Diagnosis of mHS deficiency.

At present, there is no simple and reliable way to diagnose mHS deficiency, which probably explains why only two cases have been reported. Clinically, the symptoms of mHS deficiency are intermittent and may be subtle, and the full clinical spectrum is unknown. Hypoketotic hypoglycemia is a risk factor for neurologic damage. mHS deficiency is treatable, as illustrated by the course of both known patients who have been asymptomatic since diagnosis. This is consistent with the decrease with age of fatty acid flux and ketogenic rate, and the potential for efficient treatment of mHS deficiency by avoidance of fasting and by carbohydrate administration at times of lipolytic stress [reviewed in (21)]. Taking these observations together, it seems important to consider and to diagnose this condition.

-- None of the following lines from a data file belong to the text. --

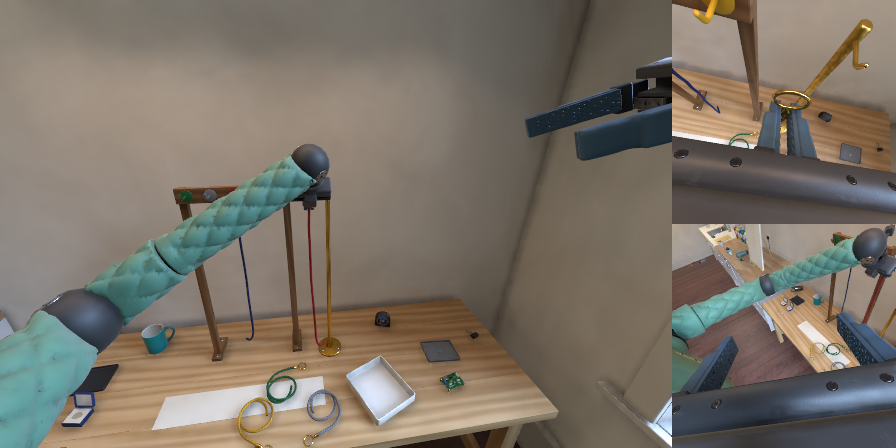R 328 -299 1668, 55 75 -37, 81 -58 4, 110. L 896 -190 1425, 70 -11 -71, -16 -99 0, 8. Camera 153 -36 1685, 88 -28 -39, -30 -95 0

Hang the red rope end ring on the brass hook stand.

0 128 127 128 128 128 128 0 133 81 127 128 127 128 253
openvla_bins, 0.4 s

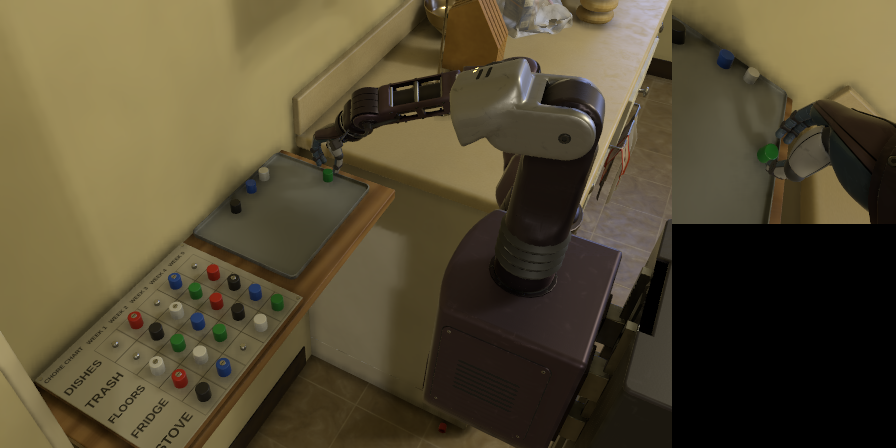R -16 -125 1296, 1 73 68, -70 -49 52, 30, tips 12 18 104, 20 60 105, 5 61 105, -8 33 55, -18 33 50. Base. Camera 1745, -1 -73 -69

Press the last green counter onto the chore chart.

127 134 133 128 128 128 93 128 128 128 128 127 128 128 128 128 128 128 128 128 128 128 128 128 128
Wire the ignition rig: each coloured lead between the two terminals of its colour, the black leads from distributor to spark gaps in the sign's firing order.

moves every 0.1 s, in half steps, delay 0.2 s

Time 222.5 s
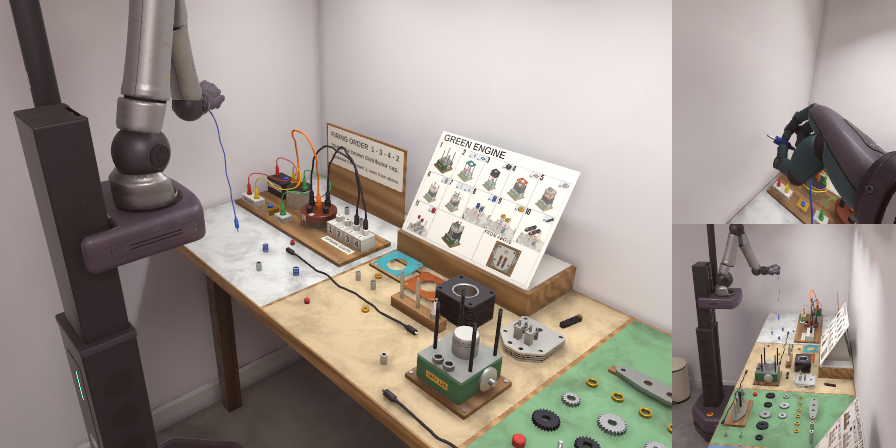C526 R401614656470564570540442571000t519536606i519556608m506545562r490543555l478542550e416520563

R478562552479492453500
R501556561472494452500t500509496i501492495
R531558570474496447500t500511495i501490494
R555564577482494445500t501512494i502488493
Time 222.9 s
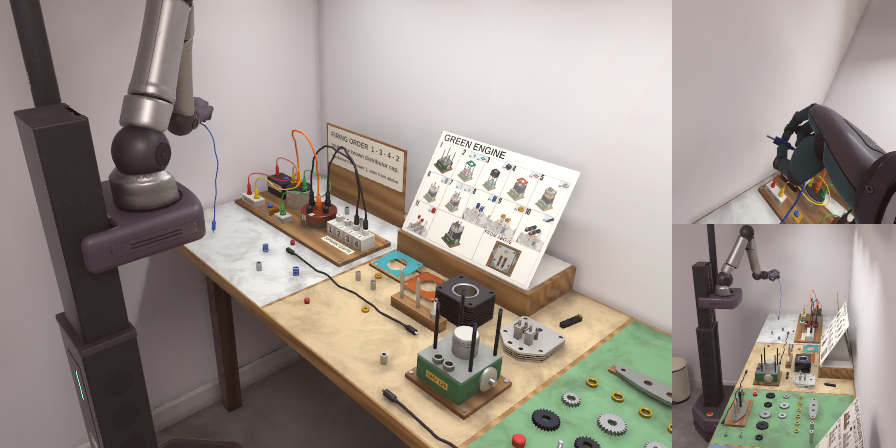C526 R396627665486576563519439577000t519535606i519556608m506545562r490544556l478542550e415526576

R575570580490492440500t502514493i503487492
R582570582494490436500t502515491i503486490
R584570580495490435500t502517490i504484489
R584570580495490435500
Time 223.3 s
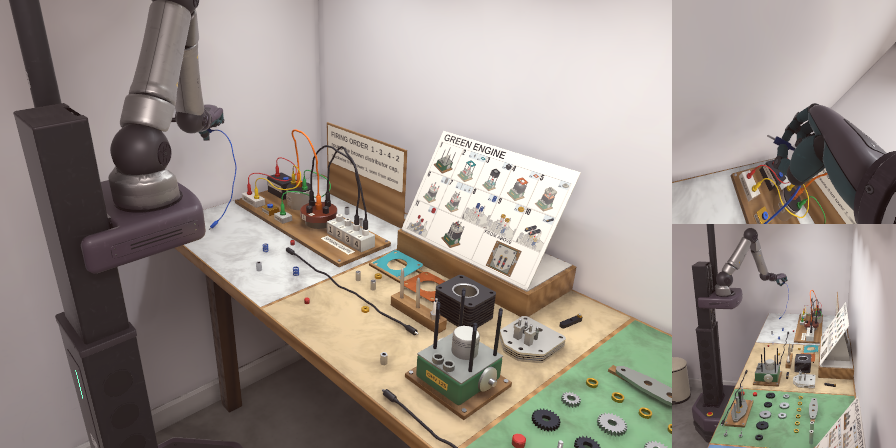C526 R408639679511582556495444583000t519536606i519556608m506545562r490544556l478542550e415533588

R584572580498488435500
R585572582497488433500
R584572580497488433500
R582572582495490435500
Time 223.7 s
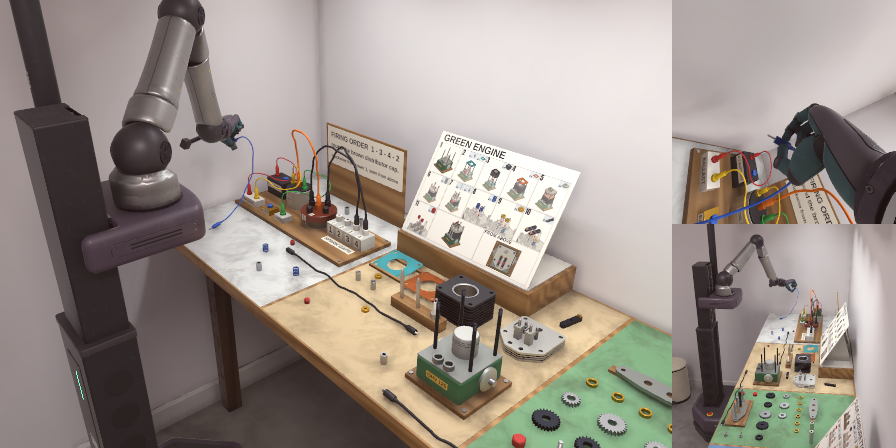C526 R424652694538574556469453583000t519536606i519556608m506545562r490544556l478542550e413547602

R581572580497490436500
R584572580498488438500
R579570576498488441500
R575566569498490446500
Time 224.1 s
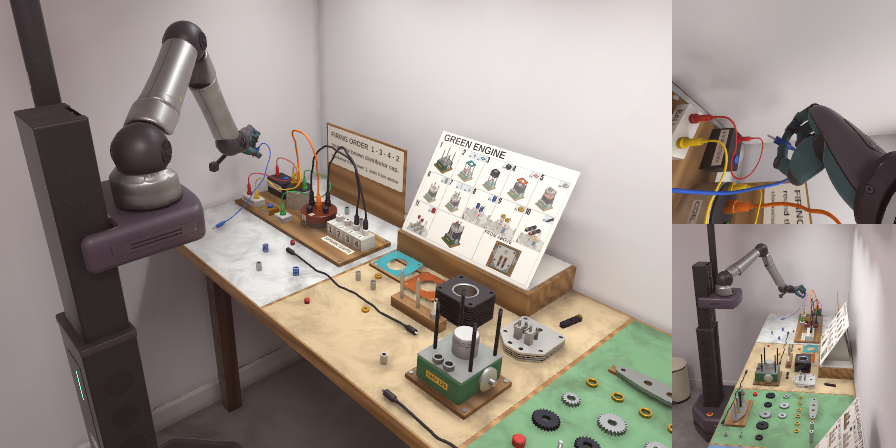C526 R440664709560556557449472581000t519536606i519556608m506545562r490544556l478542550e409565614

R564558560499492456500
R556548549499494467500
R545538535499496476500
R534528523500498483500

Metabolite assays, the mainstay of diagnosis for most inborn errors of organic acid metabolism, are nonspecific in mHS deficiency. A tentative diagnosis of mHS deficiency can be proposed in patients whose clinical presentation suggests a fatty acid oxidation disorder (fatty liver, hypoketotic hypoglycemia, dicarboxylic aciduria) but in whom a nondiagnostic pattern of plasma acylcarnitines is present. To date, a definitive diagnosis of mHS deficiency has only been possible enzymatically. Enzyme assay for mHS is invasive, requiring biopsy of an expressing tissue such as liver. Furthermore, mHS assays are fraught with methodological problems because enzymes acting upon both of its substrates and its product are present at activity levels higher than those of mHS (21). In whole tissue homogenates, cytoplasmic HS contributes background interference, and thus the true extent of mHS deficiency can only be evaluated approximately.

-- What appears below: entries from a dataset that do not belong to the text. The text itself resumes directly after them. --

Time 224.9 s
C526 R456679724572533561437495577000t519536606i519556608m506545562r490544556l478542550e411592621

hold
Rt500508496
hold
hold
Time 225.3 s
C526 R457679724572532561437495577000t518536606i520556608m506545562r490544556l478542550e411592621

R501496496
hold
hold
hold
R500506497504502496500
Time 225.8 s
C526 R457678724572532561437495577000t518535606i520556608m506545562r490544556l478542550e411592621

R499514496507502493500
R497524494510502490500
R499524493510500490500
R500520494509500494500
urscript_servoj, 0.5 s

Molecular analysis of mHS is a useful addition to the above techniques. It does not require access to an expressing tissue, is predicted to detect most pathologic mutations, and provides definitive evidence of mHS deficiency if a pathogenic mutation is documented. The limits of mutation testing for mHS are also illustrated by this report. Our initial results suggest that mHS deficiency will be caused by a variety of mutations, so screening for common mutations will not be appropriate. In both patients reported, complete sequencing of exons and flanking intronic sequences was necessary. Such techniques of mutation detection and proving the pathogenicity of missense mutations are labor-intensive. As illustrated by patient 2, some deleterious mutations are not detected by current methods. Therefore, the finding of a negative molecular result must be weighed against the clinical and biochemical evidence in favor of the diagnosis. Conversely, for confirmed cases like patient 2, in whom a mutation is not detectable on one allele, the intragenic markers described in this article or reported previously (12) could be used for noninvasive presymptomatic diagnosis of other family members.